We also get tactical on sales coaching, deal diagnosis, and startup go-to-market. Matt shares why stalled deals usually trace back to weak discovery a few calls earlier, how to coach underperforming reps using data instead of guesswork, and why managers should focus on fixing one problem at a time instead of trying to improve everything at once. He also talks through the transition from HubSpot to Dandy, what carries over when entering a new industry, and what he has learned through Stage 2 Capital about hiring startup sales talent, building repeatable process, and helping early-stage companies move from raw potential to real revenue. 

TOPICS WE COVER

  •  Why Matt got promoted so consistently at HubSpot, including the importance of objective performance and showing you can already do the next job before you get it 
  •  What it looks like to enter a new industry as a sales leader, including how to learn the buyer, the language, and the business problems fast 
  •  The most common reason deals get stuck, and why the real problem usually happened earlier in discovery rather than at the end of the sales process 
  •  How Matt coaches underperforming reps using deal data, call review, and a one-variable-at-a-time approach to improvement 
  •  What founders often get wrong when hiring startup sales talent, especially when they choose comfort over the kind of sales DNA that can actually create growth 
  •  What Matt looks for when helping Stage 2 Capital portfolio companies, including where process, pipeline, urgency, and hiring can unlock outsized revenue gains 

ABOUT THE GUEST

Matt Nucifora is Senior Manager of Enterprise Sales at Dandy, where he recently joined after spending 11 years at HubSpot. During his time at HubSpot, he spent nearly six years in sales leadership roles, helping scale teams, coach reps, and develop talent across increasingly complex sales environments. In this conversation, he shares lessons from that run of promotions, what separates strong managers from average ones, and how great coaching actually works inside a high-performance sales organization. 
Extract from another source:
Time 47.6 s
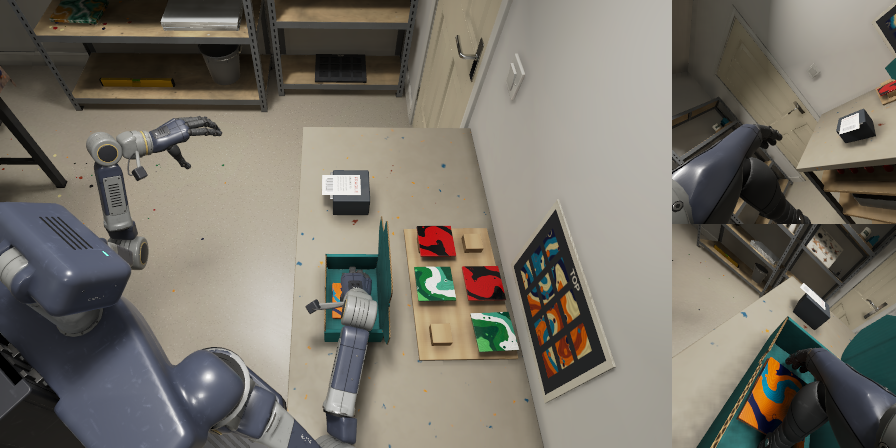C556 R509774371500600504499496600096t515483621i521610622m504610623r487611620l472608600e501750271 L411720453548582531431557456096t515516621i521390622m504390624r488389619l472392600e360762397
Matt is also a Limited Partner at Stage 2 Capital, where he works with early-stage portfolio companies on go-to-market strategy, sales hiring, and process design. Across both startup and scaled environments, his focus is on helping teams create better pipeline, run stronger discovery, close with more urgency, and build repeatable systems that support long-term growth. 

LINKS

Connect with me: https://www.linkedin.com/in/carter-armendarez/
Subscribe to the newsletter: https://www.techsaleswithcarter.com/newsletter/
Learn more about Dandy: https://www.meetdandy.com/

Carter (00:00.944)
Hey Matt, give the people a quick intro. Who are you? What do you do now?

Matt Nucifora (00:05.302)
Hey Carter, thanks for having me. I'm Matt Nucifora. I spent the last 11 years at HubSpot. I actually had my last day eight days ago. And last almost six years have been in sales leadership, really helping to scale HubSpot as an organization, obviously helping to grow people. Recently, I made the jump to lead enterprise sales at Dandy, where we're fully digitizing the dental industry. So definitely a little bit of a shift, but.

Super happy to be here and wrapping up my first week in office, which is pretty dope.

Carter (00:36.4)
Like you said, you were at HubSpot for 11 years and you got promoted nearly every year. What do you think drove that kind of consistent progression? Like why were you promoted as opposed to others? What separated you from the other people?

Matt Nucifora (00:50.552)
Yeah, I think, I think there's a couple of things, right? Like whenever you're looking to get promoted, you want to understand what mastery or at least like excellent performance looks like in that current role. And especially for inline promotions, one of the things I loved about how that was measured at HubSpot super objective, right? Like if you're doing 110 % of your target in a given period, typically 12 to 15 months, then boom.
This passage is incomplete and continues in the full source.